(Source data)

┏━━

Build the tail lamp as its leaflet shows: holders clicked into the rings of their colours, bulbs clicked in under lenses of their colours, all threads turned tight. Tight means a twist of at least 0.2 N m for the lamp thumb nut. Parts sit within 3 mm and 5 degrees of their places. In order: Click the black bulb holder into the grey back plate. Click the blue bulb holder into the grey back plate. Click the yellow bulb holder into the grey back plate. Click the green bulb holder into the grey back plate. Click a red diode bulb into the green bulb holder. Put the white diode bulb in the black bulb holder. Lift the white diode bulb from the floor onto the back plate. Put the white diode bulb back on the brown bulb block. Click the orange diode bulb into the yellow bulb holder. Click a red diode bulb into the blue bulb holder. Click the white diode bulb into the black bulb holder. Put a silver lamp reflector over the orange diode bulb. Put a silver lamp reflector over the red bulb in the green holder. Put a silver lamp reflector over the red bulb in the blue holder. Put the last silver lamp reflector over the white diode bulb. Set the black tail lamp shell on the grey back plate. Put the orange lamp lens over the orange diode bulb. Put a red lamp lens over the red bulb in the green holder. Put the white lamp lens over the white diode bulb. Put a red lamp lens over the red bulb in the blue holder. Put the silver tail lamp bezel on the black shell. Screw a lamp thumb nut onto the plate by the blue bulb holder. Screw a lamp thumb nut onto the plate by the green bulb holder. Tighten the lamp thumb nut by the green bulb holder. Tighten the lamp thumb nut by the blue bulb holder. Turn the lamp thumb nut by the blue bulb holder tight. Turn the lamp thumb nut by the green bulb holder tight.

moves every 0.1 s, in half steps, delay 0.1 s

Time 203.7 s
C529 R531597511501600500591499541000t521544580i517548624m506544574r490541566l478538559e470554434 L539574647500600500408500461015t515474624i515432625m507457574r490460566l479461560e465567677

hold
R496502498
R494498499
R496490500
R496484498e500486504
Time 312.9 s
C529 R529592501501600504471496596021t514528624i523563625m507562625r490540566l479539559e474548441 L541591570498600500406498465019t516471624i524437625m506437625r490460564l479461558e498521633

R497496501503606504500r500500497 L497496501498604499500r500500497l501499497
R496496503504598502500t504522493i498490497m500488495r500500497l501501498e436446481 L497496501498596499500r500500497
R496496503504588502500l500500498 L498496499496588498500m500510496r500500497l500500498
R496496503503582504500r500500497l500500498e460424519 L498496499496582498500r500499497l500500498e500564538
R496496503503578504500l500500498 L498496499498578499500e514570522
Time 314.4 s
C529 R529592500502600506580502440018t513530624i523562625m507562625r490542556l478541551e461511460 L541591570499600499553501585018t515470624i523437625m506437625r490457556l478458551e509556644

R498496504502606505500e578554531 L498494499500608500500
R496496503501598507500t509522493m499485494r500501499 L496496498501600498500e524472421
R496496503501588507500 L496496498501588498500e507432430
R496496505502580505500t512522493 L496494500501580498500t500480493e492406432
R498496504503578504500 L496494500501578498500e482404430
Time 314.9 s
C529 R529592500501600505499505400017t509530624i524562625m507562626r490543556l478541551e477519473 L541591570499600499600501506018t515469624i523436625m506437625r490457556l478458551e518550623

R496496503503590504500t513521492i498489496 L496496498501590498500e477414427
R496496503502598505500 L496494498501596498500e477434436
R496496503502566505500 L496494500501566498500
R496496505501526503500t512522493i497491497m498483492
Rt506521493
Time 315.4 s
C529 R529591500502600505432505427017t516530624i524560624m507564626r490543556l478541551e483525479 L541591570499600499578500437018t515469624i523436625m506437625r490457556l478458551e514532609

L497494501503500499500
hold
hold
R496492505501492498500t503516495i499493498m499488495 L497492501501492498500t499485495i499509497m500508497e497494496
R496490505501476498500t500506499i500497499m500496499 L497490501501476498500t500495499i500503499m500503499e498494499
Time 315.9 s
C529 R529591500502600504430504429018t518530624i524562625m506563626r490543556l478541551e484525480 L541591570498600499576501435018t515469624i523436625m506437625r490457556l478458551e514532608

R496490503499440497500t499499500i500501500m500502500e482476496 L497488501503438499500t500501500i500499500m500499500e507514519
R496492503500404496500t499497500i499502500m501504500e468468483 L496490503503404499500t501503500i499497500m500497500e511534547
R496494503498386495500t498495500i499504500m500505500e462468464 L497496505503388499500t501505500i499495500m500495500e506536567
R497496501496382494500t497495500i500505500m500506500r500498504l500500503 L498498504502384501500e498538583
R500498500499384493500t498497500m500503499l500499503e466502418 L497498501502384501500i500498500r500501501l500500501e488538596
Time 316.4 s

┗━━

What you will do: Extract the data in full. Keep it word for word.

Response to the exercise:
Build the tail lamp as its leaflet shows: holders clicked into the rings of their colours, bulbs clicked in under lenses of their colours, all threads turned tight. Tight means a twist of at least 0.2 N m for the lamp thumb nut. Parts sit within 3 mm and 5 degrees of their places. In order: Click the black bulb holder into the grey back plate. Click the blue bulb holder into the grey back plate. Click the yellow bulb holder into the grey back plate. Click the green bulb holder into the grey back plate. Click a red diode bulb into the green bulb holder. Put the white diode bulb in the black bulb holder. Lift the white diode bulb from the floor onto the back plate. Put the white diode bulb back on the brown bulb block. Click the orange diode bulb into the yellow bulb holder. Click a red diode bulb into the blue bulb holder. Click the white diode bulb into the black bulb holder. Put a silver lamp reflector over the orange diode bulb. Put a silver lamp reflector over the red bulb in the green holder. Put a silver lamp reflector over the red bulb in the blue holder. Put the last silver lamp reflector over the white diode bulb. Set the black tail lamp shell on the grey back plate. Put the orange lamp lens over the orange diode bulb. Put a red lamp lens over the red bulb in the green holder. Put the white lamp lens over the white diode bulb. Put a red lamp lens over the red bulb in the blue holder. Put the silver tail lamp bezel on the black shell. Screw a lamp thumb nut onto the plate by the blue bulb holder. Screw a lamp thumb nut onto the plate by the green bulb holder. Tighten the lamp thumb nut by the green bulb holder. Tighten the lamp thumb nut by the blue bulb holder. Turn the lamp thumb nut by the blue bulb holder tight. Turn the lamp thumb nut by the green bulb holder tight.

moves every 0.1 s, in half steps, delay 0.1 s

Time 203.7 s
C529 R531597511501600500591499541000t521544580i517548624m506544574r490541566l478538559e470554434 L539574647500600500408500461015t515474624i515432625m507457574r490460566l479461560e465567677

hold
R496502498
R494498499
R496490500
R496484498e500486504
Time 312.9 s
C529 R529592501501600504471496596021t514528624i523563625m507562625r490540566l479539559e474548441 L541591570498600500406498465019t516471624i524437625m506437625r490460564l479461558e498521633

R497496501503606504500r500500497 L497496501498604499500r500500497l501499497
R496496503504598502500t504522493i498490497m500488495r500500497l501501498e436446481 L497496501498596499500r500500497
R496496503504588502500l500500498 L498496499496588498500m500510496r500500497l500500498
R496496503503582504500r500500497l500500498e460424519 L498496499496582498500r500499497l500500498e500564538
R496496503503578504500l500500498 L498496499498578499500e514570522
Time 314.4 s
C529 R529592500502600506580502440018t513530624i523562625m507562625r490542556l478541551e461511460 L541591570499600499553501585018t515470624i523437625m506437625r490457556l478458551e509556644

R498496504502606505500e578554531 L498494499500608500500
R496496503501598507500t509522493m499485494r500501499 L496496498501600498500e524472421
R496496503501588507500 L496496498501588498500e507432430
R496496505502580505500t512522493 L496494500501580498500t500480493e492406432
R498496504503578504500 L496494500501578498500e482404430
Time 314.9 s
C529 R529592500501600505499505400017t509530624i524562625m507562626r490543556l478541551e477519473 L541591570499600499600501506018t515469624i523436625m506437625r490457556l478458551e518550623

R496496503503590504500t513521492i498489496 L496496498501590498500e477414427
R496496503502598505500 L496494498501596498500e477434436
R496496503502566505500 L496494500501566498500
R496496505501526503500t512522493i497491497m498483492
Rt506521493
Time 315.4 s
C529 R529591500502600505432505427017t516530624i524560624m507564626r490543556l478541551e483525479 L541591570499600499578500437018t515469624i523436625m506437625r490457556l478458551e514532609

L497494501503500499500
hold
hold
R496492505501492498500t503516495i499493498m499488495 L497492501501492498500t499485495i499509497m500508497e497494496
R496490505501476498500t500506499i500497499m500496499 L497490501501476498500t500495499i500503499m500503499e498494499
Time 315.9 s
C529 R529591500502600504430504429018t518530624i524562625m506563626r490543556l478541551e484525480 L541591570498600499576501435018t515469624i523436625m506437625r490457556l478458551e514532608

R496490503499440497500t499499500i500501500m500502500e482476496 L497488501503438499500t500501500i500499500m500499500e507514519
R496492503500404496500t499497500i499502500m501504500e468468483 L496490503503404499500t501503500i499497500m500497500e511534547
R496494503498386495500t498495500i499504500m500505500e462468464 L497496505503388499500t501505500i499495500m500495500e506536567
R497496501496382494500t497495500i500505500m500506500r500498504l500500503 L498498504502384501500e498538583
R500498500499384493500t498497500m500503499l500499503e466502418 L497498501502384501500i500498500r500501501l500500501e488538596
Time 316.4 s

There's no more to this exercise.